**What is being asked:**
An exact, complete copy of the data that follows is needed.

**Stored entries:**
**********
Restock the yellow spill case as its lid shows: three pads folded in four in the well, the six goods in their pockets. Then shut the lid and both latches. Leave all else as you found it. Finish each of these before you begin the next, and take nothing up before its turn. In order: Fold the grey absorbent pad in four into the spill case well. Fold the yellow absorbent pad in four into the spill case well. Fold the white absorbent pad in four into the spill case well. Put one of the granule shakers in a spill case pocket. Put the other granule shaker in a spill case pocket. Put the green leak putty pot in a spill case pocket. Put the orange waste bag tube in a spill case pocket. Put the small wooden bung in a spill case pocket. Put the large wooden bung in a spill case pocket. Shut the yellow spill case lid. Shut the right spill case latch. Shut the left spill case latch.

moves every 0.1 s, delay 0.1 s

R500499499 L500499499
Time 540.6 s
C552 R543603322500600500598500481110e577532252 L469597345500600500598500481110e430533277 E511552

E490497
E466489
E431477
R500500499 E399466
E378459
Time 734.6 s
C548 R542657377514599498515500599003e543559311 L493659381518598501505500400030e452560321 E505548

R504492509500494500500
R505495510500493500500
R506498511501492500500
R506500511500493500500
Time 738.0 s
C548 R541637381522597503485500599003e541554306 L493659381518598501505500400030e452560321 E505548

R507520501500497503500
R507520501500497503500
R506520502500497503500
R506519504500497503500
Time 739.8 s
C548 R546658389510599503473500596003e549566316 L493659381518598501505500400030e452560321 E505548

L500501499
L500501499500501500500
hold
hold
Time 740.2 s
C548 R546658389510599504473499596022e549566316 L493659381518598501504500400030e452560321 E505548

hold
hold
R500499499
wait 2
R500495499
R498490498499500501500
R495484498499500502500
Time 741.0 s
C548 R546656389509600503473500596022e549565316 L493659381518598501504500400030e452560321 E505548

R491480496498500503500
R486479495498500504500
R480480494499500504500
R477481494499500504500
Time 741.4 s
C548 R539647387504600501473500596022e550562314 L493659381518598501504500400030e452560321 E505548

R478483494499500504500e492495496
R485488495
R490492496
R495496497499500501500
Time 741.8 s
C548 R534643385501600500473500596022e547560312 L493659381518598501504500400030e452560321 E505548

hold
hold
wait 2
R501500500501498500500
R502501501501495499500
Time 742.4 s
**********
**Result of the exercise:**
Restock the yellow spill case as its lid shows: three pads folded in four in the well, the six goods in their pockets. Then shut the lid and both latches. Leave all else as you found it. Finish each of these before you begin the next, and take nothing up before its turn. In order: Fold the grey absorbent pad in four into the spill case well. Fold the yellow absorbent pad in four into the spill case well. Fold the white absorbent pad in four into the spill case well. Put one of the granule shakers in a spill case pocket. Put the other granule shaker in a spill case pocket. Put the green leak putty pot in a spill case pocket. Put the orange waste bag tube in a spill case pocket. Put the small wooden bung in a spill case pocket. Put the large wooden bung in a spill case pocket. Shut the yellow spill case lid. Shut the right spill case latch. Shut the left spill case latch.

moves every 0.1 s, delay 0.1 s

R500499499 L500499499
Time 540.6 s
C552 R543603322500600500598500481110e577532252 L469597345500600500598500481110e430533277 E511552

E490497
E466489
E431477
R500500499 E399466
E378459
Time 734.6 s
C548 R542657377514599498515500599003e543559311 L493659381518598501505500400030e452560321 E505548

R504492509500494500500
R505495510500493500500
R506498511501492500500
R506500511500493500500
Time 738.0 s
C548 R541637381522597503485500599003e541554306 L493659381518598501505500400030e452560321 E505548

R507520501500497503500
R507520501500497503500
R506520502500497503500
R506519504500497503500
Time 739.8 s
C548 R546658389510599503473500596003e549566316 L493659381518598501505500400030e452560321 E505548

L500501499
L500501499500501500500
hold
hold
Time 740.2 s
C548 R546658389510599504473499596022e549566316 L493659381518598501504500400030e452560321 E505548

hold
hold
R500499499
wait 2
R500495499
R498490498499500501500
R495484498499500502500
Time 741.0 s
C548 R546656389509600503473500596022e549565316 L493659381518598501504500400030e452560321 E505548

R491480496498500503500
R486479495498500504500
R480480494499500504500
R477481494499500504500
Time 741.4 s
C548 R539647387504600501473500596022e550562314 L493659381518598501504500400030e452560321 E505548

R478483494499500504500e492495496
R485488495
R490492496
R495496497499500501500
Time 741.8 s
C548 R534643385501600500473500596022e547560312 L493659381518598501504500400030e452560321 E505548

hold
hold
wait 2
R501500500501498500500
R502501501501495499500
Time 742.4 s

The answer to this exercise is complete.